Computer users who have armed themselves with antivirus software to combat the threat of an outbreak of turn-of-the-century viruses can take heart - for now at least. The outbreak, the subject of widespread warnings, has turned out to be as much of a non-event as Y2K, with only negligible casualties.
The New Year saw relatively few new viruses, even though just a week earlier antivirus vendors were issuing warnings about especially harmful viruses that could be triggered by the rollover.
Now, the vendors appear to have changed their tune.
"There are no Y2K viruses spreading in the wild," said Motoaki Yamamura, senior program manager at Symantec's AntiVirus Research Center in California.
"You may have read press releases from various [antivirus software] vendors, but they are all simply hype and nothing more," he said. "There is no need to panic about any of those new Y2K viruses."
Trend Micro, which has been tracking millennium viruses, reported 14 new viruses over the millennium weekend, of which four have Y2K-associated trigger dates or messages.
"Our offices worldwide have received no large-scale virus outbreak report so far. Those Y2K viruses discovered are not considered a serious threat," said Nancy Ho, marketing communications manager at Trend Micro, who attributed the "peaceful" rollover to the growing tendency among users in general to take preventative measures. Ho noted that sales orders and inquiries received by Trend Micro Hong Kong in November and December 1999 were at least three times the number received during the same period last year.
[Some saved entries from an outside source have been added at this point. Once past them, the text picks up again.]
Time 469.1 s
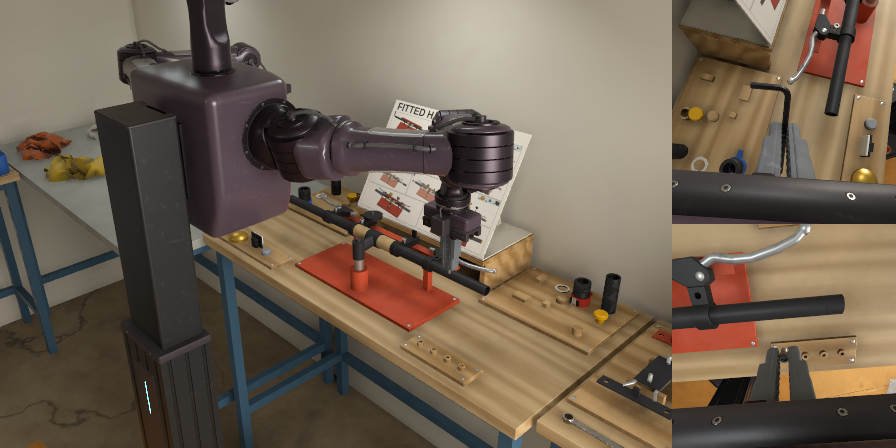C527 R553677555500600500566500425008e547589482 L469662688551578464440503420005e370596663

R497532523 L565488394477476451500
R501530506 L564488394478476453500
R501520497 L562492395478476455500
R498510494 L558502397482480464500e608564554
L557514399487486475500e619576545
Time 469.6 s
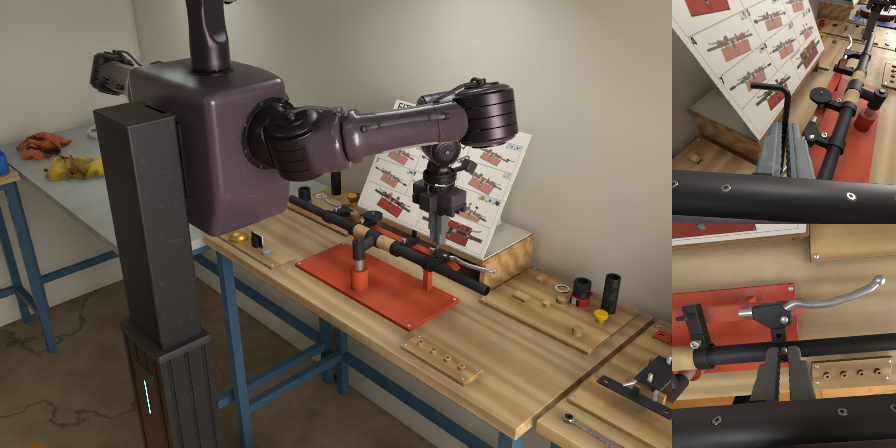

"The viruses that have come to our attention are small- to medium-risk and they are under control," said Mandy Lee, sales and marketing manager at Symantec Hong Kong. "We had more regular updates on our virus lists from a few days before Christmas till now, but that's quite normal."
An official at Computer Associates, which last week dished out free copies of its antivirus software, Inoculate IT, said this might be the "calm before the storm," indicating that the holiday season passed without serious incident.
"There are generally two types of viruses: those out in the wild, and the others in the zoo," said Peter Kuo, CA's Taiwan-based marketing director. "We want to keep those in the zoo caged up or under control. Those in the wild account for 1 per cent of all existing viruses, so it's not yet a problem. But they still could be."
"We expected more [viruses], but it's been pretty quiet," added Peter Liu, vice president, field service group, for CA Asia. "But I believe this market is growing, because the number of viruses increases every day."
The Hong Kong Police Force, meanwhile, was not surprised at the lack of New Year's virus activity.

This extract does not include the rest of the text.